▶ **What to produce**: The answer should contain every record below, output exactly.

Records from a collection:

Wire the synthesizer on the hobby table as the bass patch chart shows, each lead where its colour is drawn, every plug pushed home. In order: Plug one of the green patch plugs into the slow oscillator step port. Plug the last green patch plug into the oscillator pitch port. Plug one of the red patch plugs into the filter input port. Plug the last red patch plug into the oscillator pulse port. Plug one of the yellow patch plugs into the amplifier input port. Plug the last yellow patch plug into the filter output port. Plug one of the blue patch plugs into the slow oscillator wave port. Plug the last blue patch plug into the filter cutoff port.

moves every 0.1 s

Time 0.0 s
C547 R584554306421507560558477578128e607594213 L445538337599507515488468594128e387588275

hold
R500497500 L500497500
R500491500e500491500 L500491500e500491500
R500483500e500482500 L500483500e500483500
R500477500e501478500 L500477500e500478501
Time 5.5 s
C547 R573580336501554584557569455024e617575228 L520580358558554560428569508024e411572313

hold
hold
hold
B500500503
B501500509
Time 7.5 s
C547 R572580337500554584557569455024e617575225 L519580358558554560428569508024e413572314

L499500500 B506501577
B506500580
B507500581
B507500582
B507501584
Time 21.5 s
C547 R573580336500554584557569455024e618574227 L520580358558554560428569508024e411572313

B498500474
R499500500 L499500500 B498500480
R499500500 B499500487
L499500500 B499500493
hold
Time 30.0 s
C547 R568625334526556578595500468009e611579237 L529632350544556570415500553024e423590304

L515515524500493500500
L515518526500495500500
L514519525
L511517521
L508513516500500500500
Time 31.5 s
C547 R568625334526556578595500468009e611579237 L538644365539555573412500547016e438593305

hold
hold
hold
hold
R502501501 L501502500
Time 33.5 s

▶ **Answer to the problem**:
Wire the synthesizer on the hobby table as the bass patch chart shows, each lead where its colour is drawn, every plug pushed home. In order: Plug one of the green patch plugs into the slow oscillator step port. Plug the last green patch plug into the oscillator pitch port. Plug one of the red patch plugs into the filter input port. Plug the last red patch plug into the oscillator pulse port. Plug one of the yellow patch plugs into the amplifier input port. Plug the last yellow patch plug into the filter output port. Plug one of the blue patch plugs into the slow oscillator wave port. Plug the last blue patch plug into the filter cutoff port.

moves every 0.1 s

Time 0.0 s
C547 R584554306421507560558477578128e607594213 L445538337599507515488468594128e387588275

hold
R500497500 L500497500
R500491500e500491500 L500491500e500491500
R500483500e500482500 L500483500e500483500
R500477500e501478500 L500477500e500478501
Time 5.5 s
C547 R573580336501554584557569455024e617575228 L520580358558554560428569508024e411572313

hold
hold
hold
B500500503
B501500509
Time 7.5 s
C547 R572580337500554584557569455024e617575225 L519580358558554560428569508024e413572314

L499500500 B506501577
B506500580
B507500581
B507500582
B507501584
Time 21.5 s
C547 R573580336500554584557569455024e618574227 L520580358558554560428569508024e411572313

B498500474
R499500500 L499500500 B498500480
R499500500 B499500487
L499500500 B499500493
hold
Time 30.0 s
C547 R568625334526556578595500468009e611579237 L529632350544556570415500553024e423590304

L515515524500493500500
L515518526500495500500
L514519525
L511517521
L508513516500500500500
Time 31.5 s
C547 R568625334526556578595500468009e611579237 L538644365539555573412500547016e438593305

hold
hold
hold
hold
R502501501 L501502500
Time 33.5 s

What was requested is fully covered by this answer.